Niemand die betwijfelt dat er tussen de Duitse soldaten tijdens de Tweede Wereldoorlog in België geen bekwame militairen zaten. Hun tactisch inzicht en acties dwingen bewondering af bij hun geallieerde tegenstanders. Dat geldt zowel voor de Waffen-SS als de Wehrmacht. Dat militair vernuft mag iemand niet blind maken voor het feit dat die mannen strijden voor een misdadig regime en zelf (gedeeltelijk) doordrongen zijn van de nazi-ideologie. Ook in België maken zij zich tijdens de bevrijdingsgevechten schuldig aan het executeren van burgers en krijgsgevangenen.
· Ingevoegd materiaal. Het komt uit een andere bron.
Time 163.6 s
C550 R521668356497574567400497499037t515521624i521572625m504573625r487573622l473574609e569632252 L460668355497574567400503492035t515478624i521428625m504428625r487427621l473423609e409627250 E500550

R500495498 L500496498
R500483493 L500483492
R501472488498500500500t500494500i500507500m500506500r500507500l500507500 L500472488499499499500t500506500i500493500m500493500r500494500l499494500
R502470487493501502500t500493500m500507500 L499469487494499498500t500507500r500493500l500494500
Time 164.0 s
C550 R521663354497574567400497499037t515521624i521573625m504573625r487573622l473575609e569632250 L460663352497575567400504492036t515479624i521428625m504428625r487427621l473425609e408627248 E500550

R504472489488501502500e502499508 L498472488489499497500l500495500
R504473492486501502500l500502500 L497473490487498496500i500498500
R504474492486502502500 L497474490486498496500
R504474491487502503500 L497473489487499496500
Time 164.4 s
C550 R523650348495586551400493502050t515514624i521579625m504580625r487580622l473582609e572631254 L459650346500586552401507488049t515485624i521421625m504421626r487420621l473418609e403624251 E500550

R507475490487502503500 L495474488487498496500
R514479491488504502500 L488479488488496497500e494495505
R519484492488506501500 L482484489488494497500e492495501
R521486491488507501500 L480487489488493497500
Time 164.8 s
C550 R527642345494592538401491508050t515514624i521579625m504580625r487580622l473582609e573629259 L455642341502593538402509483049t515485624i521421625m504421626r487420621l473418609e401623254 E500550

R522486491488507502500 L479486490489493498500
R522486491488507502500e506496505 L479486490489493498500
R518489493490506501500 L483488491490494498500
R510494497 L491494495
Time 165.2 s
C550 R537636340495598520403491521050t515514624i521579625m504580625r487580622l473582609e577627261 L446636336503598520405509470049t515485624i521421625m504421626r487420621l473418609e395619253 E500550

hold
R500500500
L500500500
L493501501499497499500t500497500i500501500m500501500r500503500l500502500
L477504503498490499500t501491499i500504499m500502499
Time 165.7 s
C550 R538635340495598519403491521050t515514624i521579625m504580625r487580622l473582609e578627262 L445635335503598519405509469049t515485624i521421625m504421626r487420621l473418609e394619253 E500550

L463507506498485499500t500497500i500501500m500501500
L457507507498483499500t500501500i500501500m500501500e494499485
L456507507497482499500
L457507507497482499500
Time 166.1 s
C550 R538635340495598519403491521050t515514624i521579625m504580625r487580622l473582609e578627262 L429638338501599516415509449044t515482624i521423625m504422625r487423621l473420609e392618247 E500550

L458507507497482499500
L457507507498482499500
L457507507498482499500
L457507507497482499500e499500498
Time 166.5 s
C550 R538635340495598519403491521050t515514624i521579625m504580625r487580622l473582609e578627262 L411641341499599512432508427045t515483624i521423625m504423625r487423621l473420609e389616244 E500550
Dikwijls laten zij zich daarbij leiden door instructies en gewoonten die passen in de strijd tegen het verzet. Of men daadwerkelijk tot executie overgaat, wordt waarschijnlijk, zoals Duitse historici het stellen, bepaald door de context, de persoonlijke opvattingen en de mate van handelsvrijheid van de soldaten. Of het om Wehrmacht of Waffen-SS gaat, is daarbij van secundair belang.